One path forward could be a patch to the compiler to generate and
execute OpenCL kernels for appropriately marked-up D code. While
I'm new the the D language, I'd be happy to work on a proof of
concept of this if it is something the community thinks would be
valuable and I could get specific feedback about the right way to
approach it.



I've been using D with CUDA via a high-level wrapper around the driver
API. It works very nicely, but it doesn't address the language
integration issues. Might I recommend looking into hooking up LDC to
the PTX LLVM back-end. That would seem much faster than writing your
own back-end.


Yes, I certainly don't want to be in the business of writing back-ends.
Another idea that came to mind recently was implementing a keyword
similar in spirit to asm:

opencl {
// Valid opencl code here
}

And have the compiler automatically handle memory copying of D variables
referenced in the kernel code. Would be entirely back-end independent
and perhaps pleasant to implement?


Take a look at C++ AMP it's almost exactly this thing added to Visual 
C++ (but of course for now it's DirectCompute):

http://msdn.microsoft.com/en-us/library/hh265136(v=vs.110).aspx

--
Dmitry Olshansky


D and Heterogeneous Computing

2012-04-07 Thread Josh Klontz
Greetings! As someone with a research interest in software 
abstractions for image processing, the D programming language 
appears to offer unsurpassed language features for constructing 
beautiful and efficient programs. With that said, what would 
really get me to abandon C++ is if D supported a heterogenous 
programming model.


My personal inclination would be something closer to OpenACC than 
anything else I've seen available. Though only in the sense that 
I like the idea of writing code once and being able to 
compile/run/debug it with or without automatic 
vectorization/kernelization. Presumably we could achieve more 
elegant syntax with tighter integration into the language. Has 
anyone been working on anything like this? Is this something the 
community would be interested in seeing? What should the solution 
look like?


One path forward could be a patch to the compiler to generate and 
execute OpenCL kernels for appropriately marked-up D code. While 
I'm new the the D language, I'd be happy to work on a proof of 
concept of this if it is something the community thinks would be 
valuable and I could get specific feedback about the right way to 
approach it.


Re: D and Heterogeneous Computing

2012-04-07 Thread Robert Jacques

On Sat, 07 Apr 2012 11:38:15 -0500, Josh Klontz josh.klo...@gmail.com wrote:


Greetings! As someone with a research interest in software
abstractions for image processing, the D programming language
appears to offer unsurpassed language features for constructing
beautiful and efficient programs. With that said, what would
really get me to abandon C++ is if D supported a heterogenous
programming model.

My personal inclination would be something closer to OpenACC than
anything else I've seen available. Though only in the sense that
I like the idea of writing code once and being able to
compile/run/debug it with or without automatic
vectorization/kernelization.
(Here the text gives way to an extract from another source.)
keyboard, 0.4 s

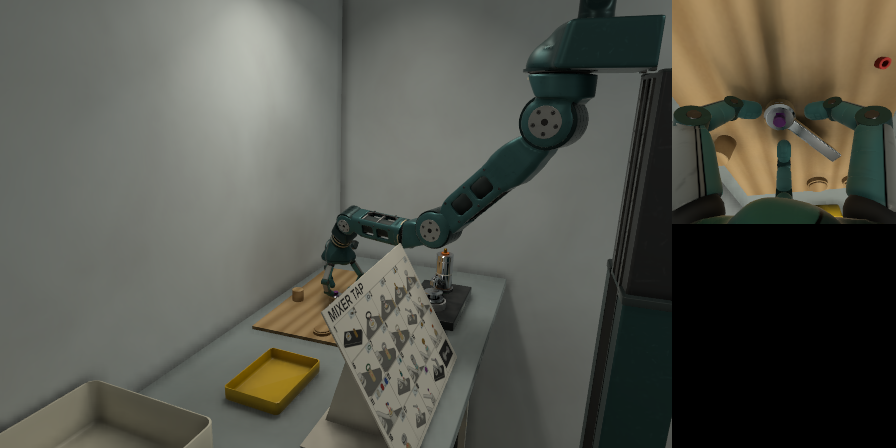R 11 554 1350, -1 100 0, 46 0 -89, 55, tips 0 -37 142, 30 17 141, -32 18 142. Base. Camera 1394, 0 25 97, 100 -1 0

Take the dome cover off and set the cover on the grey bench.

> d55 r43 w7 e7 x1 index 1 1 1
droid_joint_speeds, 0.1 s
Presumably we could achieve more
elegant syntax with tighter integration into the language. Has
anyone been working on anything like this? Is this something the
community would be interested in seeing? What should the solution
look like?

One path forward could be a patch to the compiler to generate and
execute OpenCL kernels for appropriately marked-up D code. While
I'm new the the D language, I'd be happy to work on a proof of
concept of this if it is something the community thinks would be
valuable and I could get specific feedback about the right way to
approach it.



I've been using D with CUDA via a high-level wrapper around the driver API. It 
works very nicely, but it doesn't address the language integration issues. 
Might I recommend looking into hooking up LDC to the PTX LLVM back-end. That 
would seem much faster than writing your own back-end.